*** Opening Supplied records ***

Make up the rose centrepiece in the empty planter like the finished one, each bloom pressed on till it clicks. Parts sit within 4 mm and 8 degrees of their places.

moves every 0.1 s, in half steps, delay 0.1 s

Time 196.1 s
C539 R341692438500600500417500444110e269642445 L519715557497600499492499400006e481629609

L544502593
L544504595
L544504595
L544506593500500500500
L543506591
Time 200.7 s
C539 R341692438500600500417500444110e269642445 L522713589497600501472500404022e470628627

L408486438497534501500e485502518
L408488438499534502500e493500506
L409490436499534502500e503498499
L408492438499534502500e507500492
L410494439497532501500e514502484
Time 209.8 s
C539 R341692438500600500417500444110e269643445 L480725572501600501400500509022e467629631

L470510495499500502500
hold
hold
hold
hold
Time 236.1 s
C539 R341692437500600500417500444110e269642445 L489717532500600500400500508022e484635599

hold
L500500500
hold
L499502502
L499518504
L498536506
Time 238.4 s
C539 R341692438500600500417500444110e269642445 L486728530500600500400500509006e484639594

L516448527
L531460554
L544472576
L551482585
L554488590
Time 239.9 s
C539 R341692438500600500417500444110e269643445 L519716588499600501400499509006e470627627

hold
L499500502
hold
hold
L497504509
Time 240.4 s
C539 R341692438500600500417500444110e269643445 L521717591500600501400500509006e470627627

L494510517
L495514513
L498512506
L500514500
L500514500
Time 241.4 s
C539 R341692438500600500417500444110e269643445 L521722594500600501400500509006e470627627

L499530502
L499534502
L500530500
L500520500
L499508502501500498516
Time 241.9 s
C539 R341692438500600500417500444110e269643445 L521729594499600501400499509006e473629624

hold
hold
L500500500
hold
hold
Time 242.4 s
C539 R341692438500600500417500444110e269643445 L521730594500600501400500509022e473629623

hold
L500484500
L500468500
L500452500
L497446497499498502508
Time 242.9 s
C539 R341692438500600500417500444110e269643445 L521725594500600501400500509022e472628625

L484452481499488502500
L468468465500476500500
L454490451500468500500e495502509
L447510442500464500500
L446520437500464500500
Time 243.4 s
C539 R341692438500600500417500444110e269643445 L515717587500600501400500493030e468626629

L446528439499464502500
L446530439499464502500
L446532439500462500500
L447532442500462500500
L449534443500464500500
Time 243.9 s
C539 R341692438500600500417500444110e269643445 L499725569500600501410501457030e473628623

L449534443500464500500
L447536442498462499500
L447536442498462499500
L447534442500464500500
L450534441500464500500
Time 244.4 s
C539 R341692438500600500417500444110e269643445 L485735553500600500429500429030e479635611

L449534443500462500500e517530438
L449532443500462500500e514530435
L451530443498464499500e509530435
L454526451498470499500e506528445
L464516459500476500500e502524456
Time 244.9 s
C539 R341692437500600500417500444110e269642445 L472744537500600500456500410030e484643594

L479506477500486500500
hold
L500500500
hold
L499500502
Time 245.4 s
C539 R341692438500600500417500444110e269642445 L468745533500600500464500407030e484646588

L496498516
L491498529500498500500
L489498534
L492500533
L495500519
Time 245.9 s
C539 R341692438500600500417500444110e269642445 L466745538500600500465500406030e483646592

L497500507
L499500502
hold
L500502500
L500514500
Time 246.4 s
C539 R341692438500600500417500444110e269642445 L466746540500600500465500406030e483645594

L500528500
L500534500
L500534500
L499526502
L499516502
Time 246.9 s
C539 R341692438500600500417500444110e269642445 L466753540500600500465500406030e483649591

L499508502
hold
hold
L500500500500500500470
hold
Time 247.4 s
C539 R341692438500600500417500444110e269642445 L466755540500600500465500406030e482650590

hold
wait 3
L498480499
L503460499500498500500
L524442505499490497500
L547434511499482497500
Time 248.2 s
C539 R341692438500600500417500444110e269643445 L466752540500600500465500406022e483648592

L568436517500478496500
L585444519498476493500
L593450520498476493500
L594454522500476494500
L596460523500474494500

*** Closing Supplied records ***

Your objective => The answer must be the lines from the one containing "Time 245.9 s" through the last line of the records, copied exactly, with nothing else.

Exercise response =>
Time 245.9 s
C539 R341692438500600500417500444110e269642445 L466745538500600500465500406030e483646592

L497500507
L499500502
hold
L500502500
L500514500
Time 246.4 s
C539 R341692438500600500417500444110e269642445 L466746540500600500465500406030e483645594

L500528500
L500534500
L500534500
L499526502
L499516502
Time 246.9 s
C539 R341692438500600500417500444110e269642445 L466753540500600500465500406030e483649591

L499508502
hold
hold
L500500500500500500470
hold
Time 247.4 s
C539 R341692438500600500417500444110e269642445 L466755540500600500465500406030e482650590

hold
wait 3
L498480499
L503460499500498500500
L524442505499490497500
L547434511499482497500
Time 248.2 s
C539 R341692438500600500417500444110e269643445 L466752540500600500465500406022e483648592

L568436517500478496500
L585444519498476493500
L593450520498476493500
L594454522500476494500
L596460523500474494500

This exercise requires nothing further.